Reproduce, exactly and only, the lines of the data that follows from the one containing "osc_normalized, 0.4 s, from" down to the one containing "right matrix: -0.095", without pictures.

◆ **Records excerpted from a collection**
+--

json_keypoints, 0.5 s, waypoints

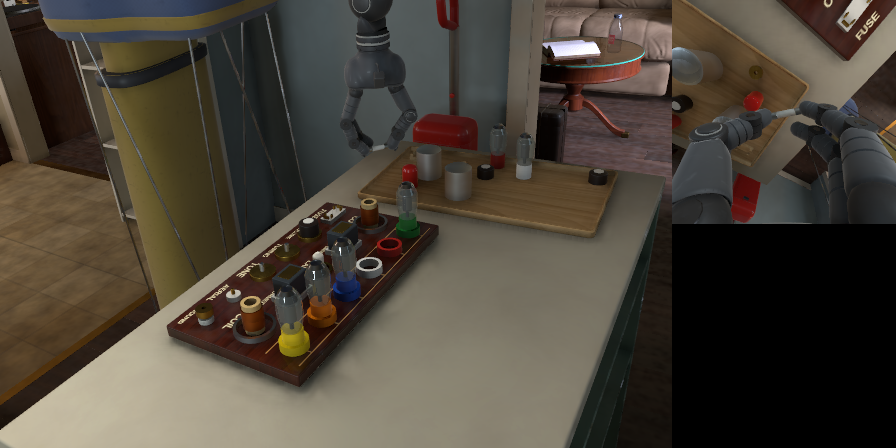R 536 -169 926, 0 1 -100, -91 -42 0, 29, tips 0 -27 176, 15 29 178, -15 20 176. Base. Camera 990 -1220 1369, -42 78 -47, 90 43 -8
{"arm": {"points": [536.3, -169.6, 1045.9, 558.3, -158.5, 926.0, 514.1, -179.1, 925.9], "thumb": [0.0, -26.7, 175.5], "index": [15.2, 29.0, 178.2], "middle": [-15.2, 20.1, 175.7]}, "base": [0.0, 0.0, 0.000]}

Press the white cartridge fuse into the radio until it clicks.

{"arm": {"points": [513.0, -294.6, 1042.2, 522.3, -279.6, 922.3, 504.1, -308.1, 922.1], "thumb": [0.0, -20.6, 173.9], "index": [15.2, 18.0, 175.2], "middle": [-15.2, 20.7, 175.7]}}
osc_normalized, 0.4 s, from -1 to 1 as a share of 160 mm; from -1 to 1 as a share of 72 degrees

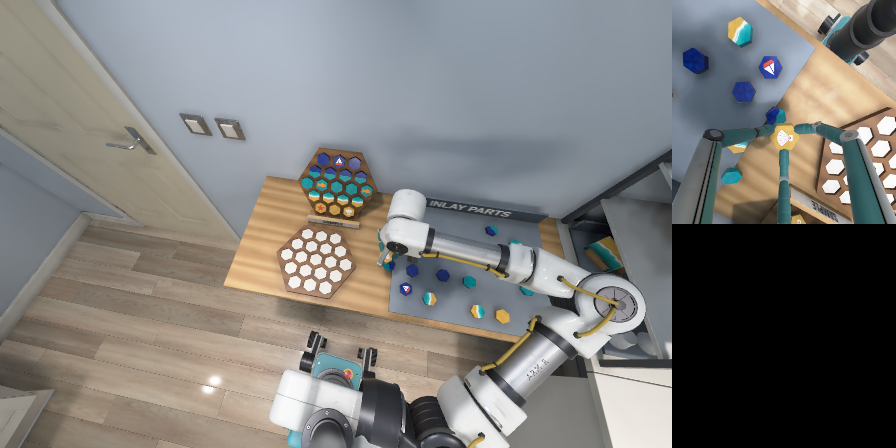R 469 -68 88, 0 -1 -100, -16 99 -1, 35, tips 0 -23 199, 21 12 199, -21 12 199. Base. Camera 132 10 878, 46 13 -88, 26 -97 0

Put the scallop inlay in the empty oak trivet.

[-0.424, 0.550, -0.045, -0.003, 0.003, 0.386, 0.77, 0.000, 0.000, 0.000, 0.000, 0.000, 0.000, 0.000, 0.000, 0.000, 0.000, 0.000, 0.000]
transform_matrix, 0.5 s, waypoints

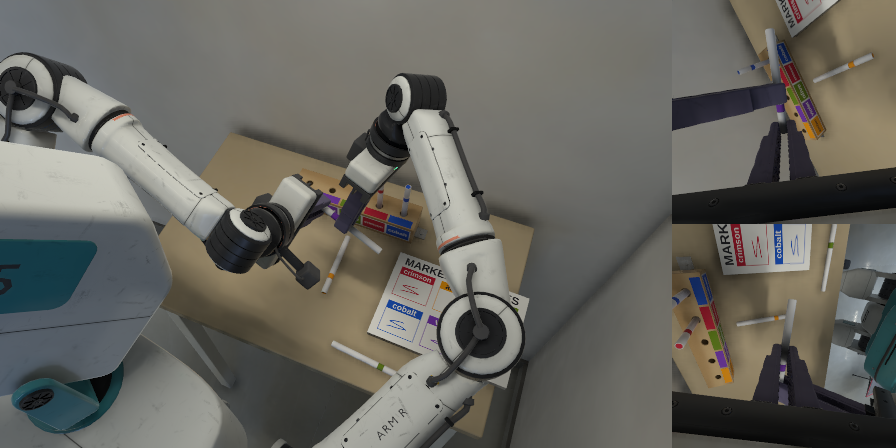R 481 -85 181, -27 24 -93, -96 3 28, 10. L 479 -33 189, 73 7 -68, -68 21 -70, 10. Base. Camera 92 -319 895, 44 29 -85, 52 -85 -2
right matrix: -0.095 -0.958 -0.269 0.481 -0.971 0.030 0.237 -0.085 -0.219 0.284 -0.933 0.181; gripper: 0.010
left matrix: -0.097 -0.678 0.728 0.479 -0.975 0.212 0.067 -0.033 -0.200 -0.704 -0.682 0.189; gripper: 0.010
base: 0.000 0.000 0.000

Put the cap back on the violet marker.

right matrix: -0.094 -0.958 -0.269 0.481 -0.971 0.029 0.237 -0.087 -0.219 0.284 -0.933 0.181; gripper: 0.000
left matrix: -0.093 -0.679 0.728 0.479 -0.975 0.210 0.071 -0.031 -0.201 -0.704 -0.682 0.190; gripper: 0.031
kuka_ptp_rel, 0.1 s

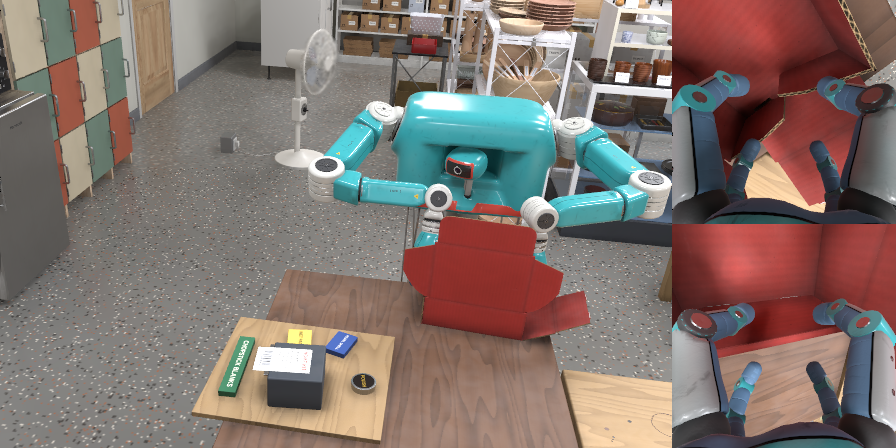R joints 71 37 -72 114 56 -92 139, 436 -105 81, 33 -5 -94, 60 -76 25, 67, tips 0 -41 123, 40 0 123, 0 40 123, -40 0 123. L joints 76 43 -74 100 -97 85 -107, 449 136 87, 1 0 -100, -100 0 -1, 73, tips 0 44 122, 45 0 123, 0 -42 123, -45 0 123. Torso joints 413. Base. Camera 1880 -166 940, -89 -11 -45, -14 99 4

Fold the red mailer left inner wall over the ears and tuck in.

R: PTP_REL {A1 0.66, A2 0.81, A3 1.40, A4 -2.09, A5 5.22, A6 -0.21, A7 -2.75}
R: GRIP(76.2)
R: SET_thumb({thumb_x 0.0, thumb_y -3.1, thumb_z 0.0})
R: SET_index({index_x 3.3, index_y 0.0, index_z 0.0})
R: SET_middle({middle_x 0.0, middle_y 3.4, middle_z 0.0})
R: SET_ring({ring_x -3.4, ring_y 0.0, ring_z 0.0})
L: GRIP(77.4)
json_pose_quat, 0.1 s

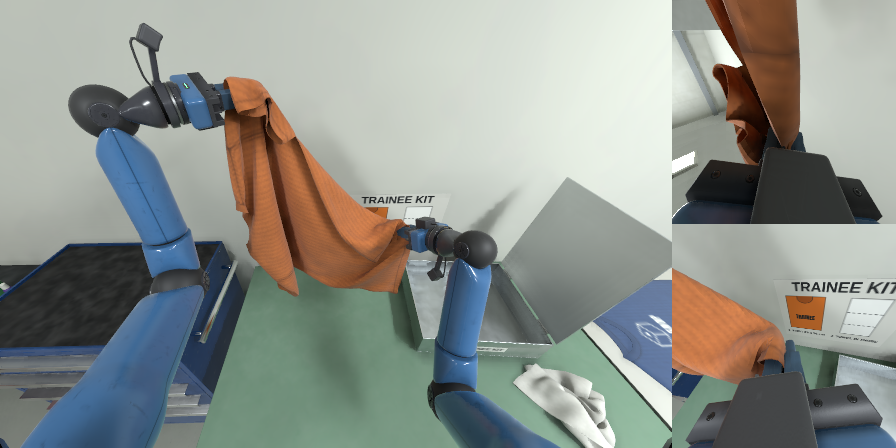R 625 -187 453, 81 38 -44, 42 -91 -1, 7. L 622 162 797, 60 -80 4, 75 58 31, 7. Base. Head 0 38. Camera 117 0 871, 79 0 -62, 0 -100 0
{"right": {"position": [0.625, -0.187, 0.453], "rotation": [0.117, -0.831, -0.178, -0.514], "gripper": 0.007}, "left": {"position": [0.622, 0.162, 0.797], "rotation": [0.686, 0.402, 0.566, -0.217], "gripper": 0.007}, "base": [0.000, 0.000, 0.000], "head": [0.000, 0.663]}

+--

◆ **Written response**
osc_normalized, 0.4 s, from -1 to 1 as a share of 160 mm; from -1 to 1 as a share of 72 degrees

R 469 -68 88, 0 -1 -100, -16 99 -1, 35, tips 0 -23 199, 21 12 199, -21 12 199. Base. Camera 132 10 878, 46 13 -88, 26 -97 0

Put the scallop inlay in the empty oak trivet.

[-0.424, 0.550, -0.045, -0.003, 0.003, 0.386, 0.77, 0.000, 0.000, 0.000, 0.000, 0.000, 0.000, 0.000, 0.000, 0.000, 0.000, 0.000, 0.000]
transform_matrix, 0.5 s, waypoints

R 481 -85 181, -27 24 -93, -96 3 28, 10. L 479 -33 189, 73 7 -68, -68 21 -70, 10. Base. Camera 92 -319 895, 44 29 -85, 52 -85 -2
right matrix: -0.095 -0.958 -0.269 0.481 -0.971 0.030 0.237 -0.085 -0.219 0.284 -0.933 0.181; gripper: 0.010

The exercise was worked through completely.